Vantage Project Victim Of Foreclosure Crisis

POSTED: 9:25 pm PDT April 2, 2008
UPDATED: 8:03 am PDT August 6, 2008

Washington is stepping in to help people facing foreclosure.

On Wednesday, the Senate "agreed in principle" to a measure that may help millions of families facing foreclosure.

The scaled-back proposal was released by Senate majority leader Harry Reid.

It contains a combination of ideas aimed at boosting demand for housing and helping homeowners saddled with subprime mortgages avoid foreclosure.

The measure includes $4 billion in grants to local governments to buy and refurbish homes.

It also offers a $7,000 tax credit for people buying new homes or properties in foreclosure.

"This is a crisis. We have to work together. We can both go and do separate press avails. The time has come for us to legislate, not continue our bickering," Reid said.

Reid said he hopes the measure will pass quickly, but it faces a flurry of amendments from senators on both sides of the aisle.

Some people facing foreclosure said they think it's a good idea, and one that is long overdue.

Nevada has one of the highest foreclosure rates in the country.

Wendy Shaff is one of the many who lost her home to the adjustable rate.

"It was very heart wrenching and very sad for our whole family. We loved that neighborhood and we loved our neighbors in that neighborhood," Shaff said.

For the first time in 19 years, Shaff is a renter.

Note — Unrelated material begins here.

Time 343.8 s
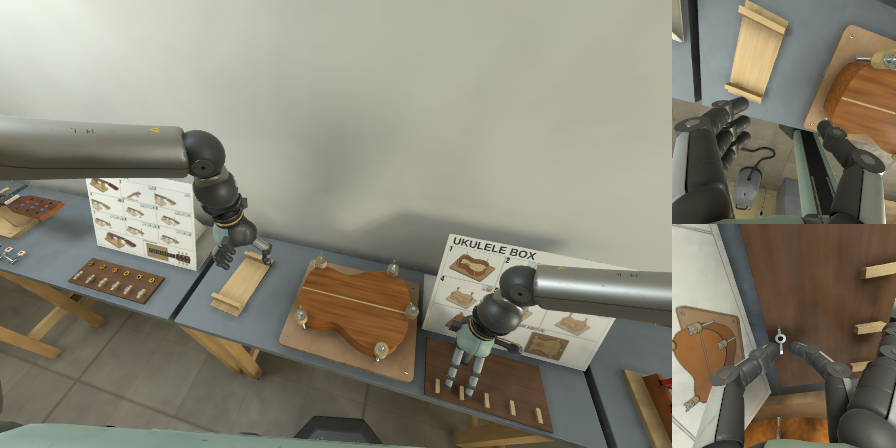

“We lived in a little, tiny house for 15 years and put everything in that house. And then we were finally in our dream house, ready to spend the rest of our lives in, and now, all that's gone," she said.

And it's not just individual homeowners who are being burned by the mortgage meltdown.

Developers in the Valley are going belly up before their projects are completed.

Construction on the Vantage project in Henderson has completely stopped.

The senate is also trying to make it easier for the banks to work with the homeowner.

Shaff said she had tried to work with her bank for six months with no luck.